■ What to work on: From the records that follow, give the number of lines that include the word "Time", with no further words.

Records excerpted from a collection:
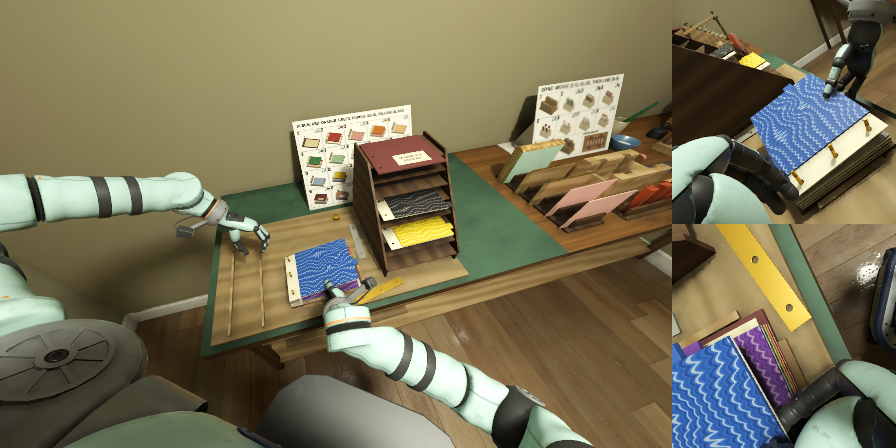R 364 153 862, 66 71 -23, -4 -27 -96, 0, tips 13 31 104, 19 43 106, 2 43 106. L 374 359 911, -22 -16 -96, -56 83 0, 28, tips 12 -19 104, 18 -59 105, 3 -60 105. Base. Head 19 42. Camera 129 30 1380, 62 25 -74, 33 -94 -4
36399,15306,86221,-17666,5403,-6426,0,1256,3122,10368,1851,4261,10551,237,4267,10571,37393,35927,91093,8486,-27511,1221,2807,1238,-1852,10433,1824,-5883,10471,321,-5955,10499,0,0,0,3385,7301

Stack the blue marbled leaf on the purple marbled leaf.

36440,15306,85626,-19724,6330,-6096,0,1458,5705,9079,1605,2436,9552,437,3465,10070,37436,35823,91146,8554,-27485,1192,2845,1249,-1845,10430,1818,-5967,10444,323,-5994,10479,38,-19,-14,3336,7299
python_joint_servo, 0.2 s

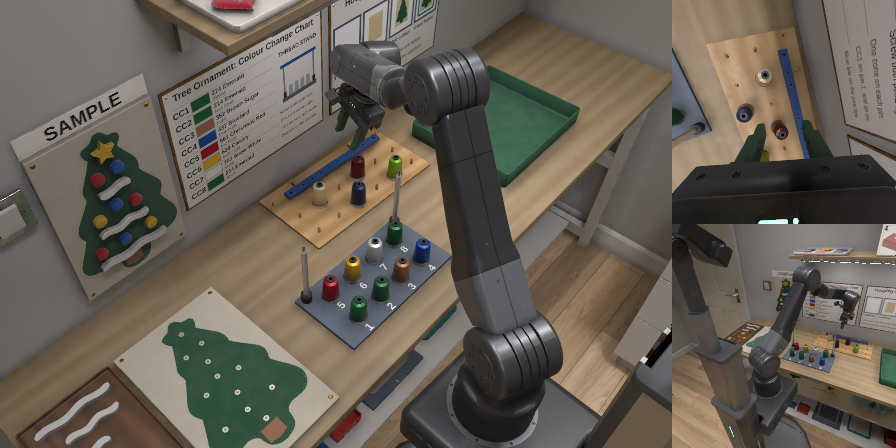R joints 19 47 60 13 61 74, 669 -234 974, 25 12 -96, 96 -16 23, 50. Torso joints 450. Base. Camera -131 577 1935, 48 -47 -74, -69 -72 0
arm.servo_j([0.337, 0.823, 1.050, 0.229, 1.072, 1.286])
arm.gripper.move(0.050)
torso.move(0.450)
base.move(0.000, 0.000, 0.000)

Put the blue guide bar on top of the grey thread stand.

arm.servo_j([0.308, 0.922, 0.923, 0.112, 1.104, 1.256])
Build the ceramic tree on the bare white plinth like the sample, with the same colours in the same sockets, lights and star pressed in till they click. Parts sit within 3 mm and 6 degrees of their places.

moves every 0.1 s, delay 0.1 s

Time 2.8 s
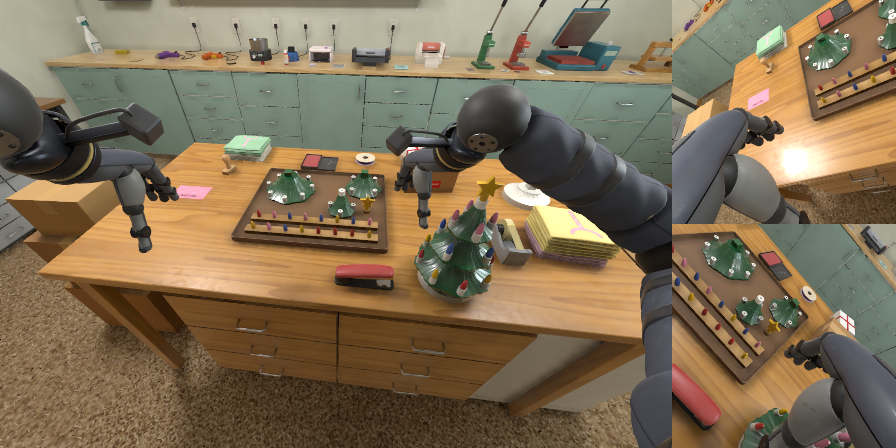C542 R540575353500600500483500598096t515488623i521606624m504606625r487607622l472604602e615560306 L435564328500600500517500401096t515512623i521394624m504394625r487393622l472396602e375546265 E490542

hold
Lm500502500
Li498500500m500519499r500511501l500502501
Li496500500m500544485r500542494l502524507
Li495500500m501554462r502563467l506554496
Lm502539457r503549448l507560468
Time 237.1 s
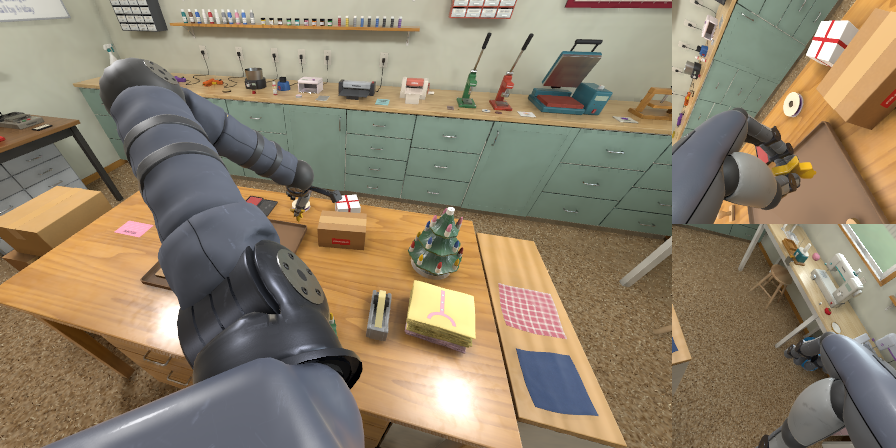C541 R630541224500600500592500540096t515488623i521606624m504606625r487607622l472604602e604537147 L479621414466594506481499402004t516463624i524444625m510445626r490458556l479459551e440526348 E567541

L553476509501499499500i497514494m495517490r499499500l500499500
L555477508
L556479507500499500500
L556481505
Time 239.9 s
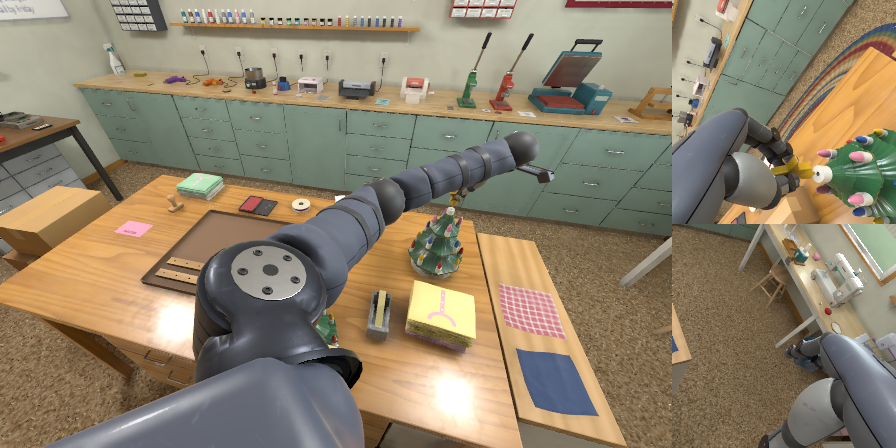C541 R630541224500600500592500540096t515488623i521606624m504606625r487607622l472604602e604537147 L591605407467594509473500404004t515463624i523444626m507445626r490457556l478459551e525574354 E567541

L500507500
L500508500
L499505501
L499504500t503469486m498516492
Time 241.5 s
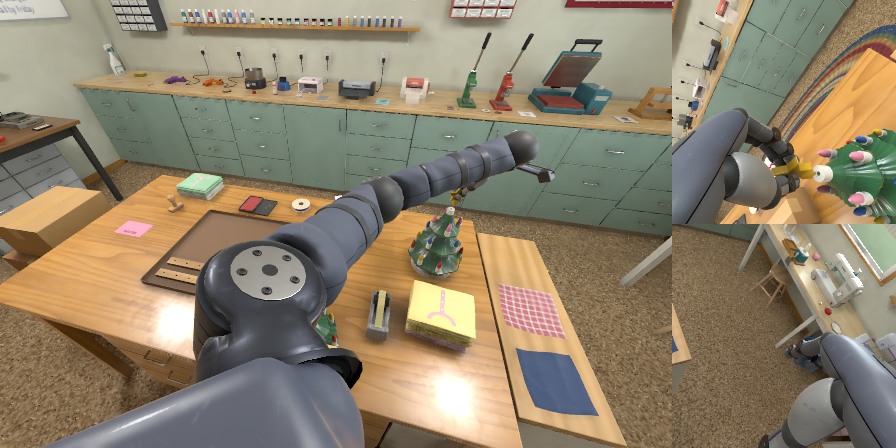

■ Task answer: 4